Pretty much all of my `catch` clauses are in main() (or the root of an event handler), to pretty print the error and/or log to central service, or in a top level event like HTTP handler. `catch` should be about as common in C++ as `rescue` is in Go.
I feel like you're missing the whole point, here. An interface that is extremely hard to use correctly without turning small bugs into major outages is not a good tool.
And one way to make sure this doesn't happen is to write exception-safe code, because Go has exceptions.
You could also argue that your C++ code shouldn't throw, and I agree. It should very rarely throw. But when it does it should be safe.
If Go had simply not had exceptions then this would have been easier.
> It's called panic in Go so panicking should be hopefully rare for the peace of mind
If you write a web service that hits a bug that panics about once per million requests, and you run 1000 qps, that means your Lock();dothing;Unlock() will deadlock the whole webserver once every 15 minutes.
If you write exception safe code, then it does not.
I was replying to the comment above -- Go or Rust did not simply rename exception related keywords, they have a completely different approach.
I don't know of any language that does mudane error handling with exceptions that is not a mess. C++, for instance, is extremely difficult to write exception safe code in.
I find C++ exception safe code to be pretty much trivial. Once you get used to "no naked resources" RAII just makes everything exception safe automatically.
I'd argue that Exceptions are good, because they attempt to illustrate all the ways code can go wrong and because you typically need to be at least aware that you're ignoring them.
However, i'd argue for allowing no unchecked exceptions at all that can be thrown at runtime and instead forcing developers to handle every fail state, that can be encountered in the code that they call.
If a method that you call can fail in 60 different ways, you should at least handle the 20 of them that you understand in their own ways and the rest in a blanket statement. All of that should be checked at compile-time, of course.
Java, .NET and most other ecosystems (both languages and frameworks) don't really seem to want to bother with that, though.
One of the problems with exceptions is that they bubble up the call stack, and then you've got layering violations: higher level modules should never depend on lower level modules. The "checked exceptions were a failure" meme goes towards this direction, it results either in nasty boilerplate because you've got to handle and re-wrap the implementation-specific exception in something more general to avoid leaking things that should have been hidden (like Hibernate does), or unsound error handling.
Maybe the solution to that is
1. Only allow checked exceptions, and force error handling.
2. Only have 2-3 exception types, not user-extendable: Retryable, Unrecoverable, and Error (for non-user code errors like OOM).
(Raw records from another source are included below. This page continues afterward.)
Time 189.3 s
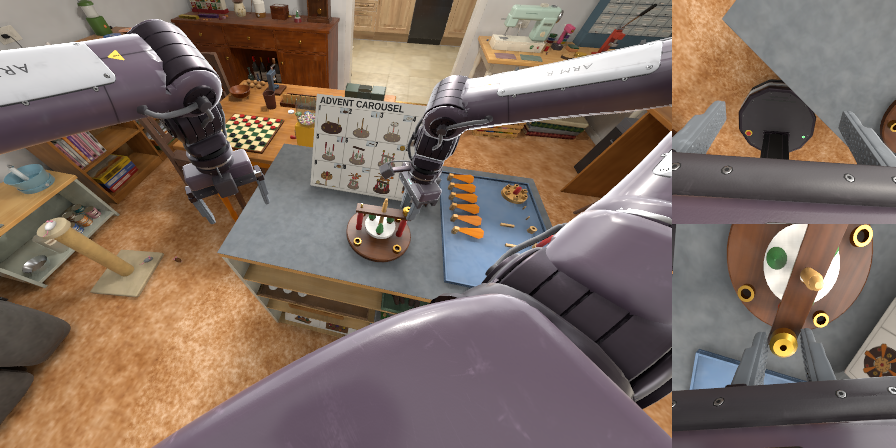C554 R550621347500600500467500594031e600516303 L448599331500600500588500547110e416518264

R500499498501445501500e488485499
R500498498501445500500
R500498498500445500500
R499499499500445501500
OTOH, how to distinguish between different exceptions thrown by the same method, and how to add additional error information (like status_code) would become a problem. Javascript doesn't seem to care tho?
A Result type à la Rust solves most of that: you might still have to wrap lower layers, but at least the noise & syntax is much more sane (never thought I'd say that about Rust!).
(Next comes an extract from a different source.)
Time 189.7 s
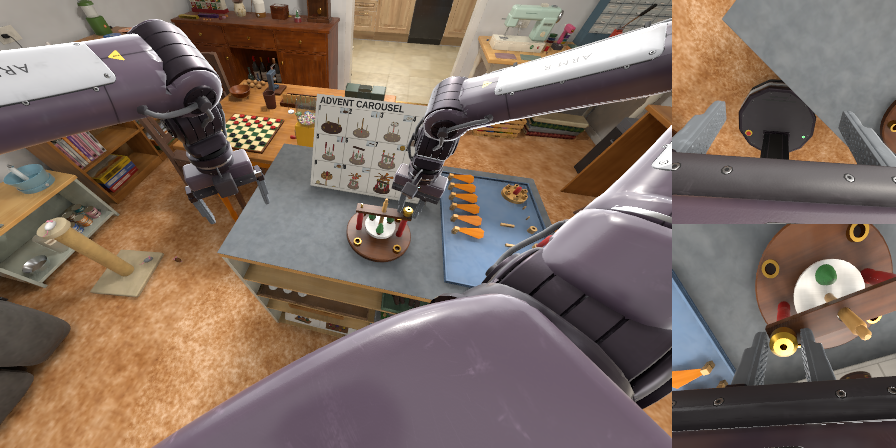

JavaScripts Error type is so loosey-goosey that even TypeScript doesn’t try to work anything out about it. e: any; parse it yourself in your catch haha
In Java there is Exception (checked) and RuntimeException (unchecked). Depending on which base class you use, the compiler will force you to handle them or not.
There are times that exceptions work really well, I think the problem isn't so much that they exist, as they're too often used wrong. Getting an exception due to a real error is nice, getting them as a generic flow control device, not so much.
Exceptions form a secondary, unseen form of control flow. A program can exit via ‘return’ calls (as normal), or at any time by some internal function way down the stack throwing an exception for something that could have been an error code.
Exceptions are not Structured Programming: they are worse than goto, because at least goto is scope-local. If, maybe, the language enforced that all throwable exceptions are declared by the prototype, then it’d be alright. But I don’t know of any that do. So, given a function call, will it error out? Can you know without inspecting the source, if you even have it?
They will be used for flow control in small, individually innocent ways until they've accumulated into the type of hell the OP of this thread is describing.
A solution is to use languages that make explicit control flow available, instead of pretending that exceptions are a good way of performing non-local jumps.
Have you investigated Common Lisp, its use of BLOCK/RETURN-FROM and TAGBODY/GO, and how it is possible to close over these lexical constructs to achieve non-local jumps to predefined points on the stack ? All of Common Lisp's error handling system is based on this primitive mechanism (and therefore written in Lisp itself).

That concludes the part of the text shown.